In allen 3 Fälle gilt: Individuelle Wertesysteme würde die Rechte des einzelnen Verteidigen, während kollektivistische Wertesysteme das Interesse der Gruppe verteidigen.
Der Zugrundeliegende Konflikt dreht sich also um kollektivistische vs. individualistische Werte.
In genau diesem Kulturkampf sieht sich die Rechte heute (siehe: das Essay von Orban das ich im letzten post verlinkt habe, da erzählt er genau das).
Auch Russland sieht diesen Kampf als "entscheidenden Widerspruch unserer Epoche":
„the fundamental contradiction of our epoch...is the opposition of liberal civilized standards on the one hand(individualistische Werte), and the values of national, cultural and religious identity on the other(kollektivistische Werte)“
- Moskauer Patriarch Kirill
Hitler sah sich im selben Kampf.
Die Gruppe war für ihn das oberste Gut und die Idee individueller Rechte unabhängig von Gruppenidentität bedeutete für Hitler den Zerfall der Zivilisation.
Hitler verstand liberale Philosophie nie, deswegen sah als er Ursache dieser Bewegung stets eine jüdische Verschwörung, statt die Geister der Aufklärung und die legitimen Interessen aufgeklärter Menschen.
Hitler legte besonderen Wert auf nationale und kulturelle Identität.
Liberale hingegen wollten individuelle Identät mit individuellen Rechten verbinden aber jegliche kollektivistischen Identitäten wurden abgelehnt.

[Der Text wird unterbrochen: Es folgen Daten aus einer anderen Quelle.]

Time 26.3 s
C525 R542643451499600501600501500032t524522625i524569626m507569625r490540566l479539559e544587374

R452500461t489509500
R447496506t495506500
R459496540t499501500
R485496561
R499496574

Kommunisten auf der anderen Seite wollten Konzepte nationaler, kultureller und religiöser Identität ersetzen durch eine einziges identitätstiftendes Moment: Das der Klasse.
Hitler konnte nicht wirklich zwischen den beiden unterschieden wie die Worte "Kulturmarxismus" und "jüdischer Bolshevismus" schon zeigen: Er vermischte Liberalismus, Kommunismus und Judentum zu einer verschworenen Einheit, die die Zerstörung des deutschen Volkes zum Ziel hatte.
Und du greifst genau diesen Schwachsinn auf indem du die Talking Points der Alt-Right Bewegung übernimmst in denen sie Versuchen den Marxismus als Feindbild und große Gefahr darzustellen.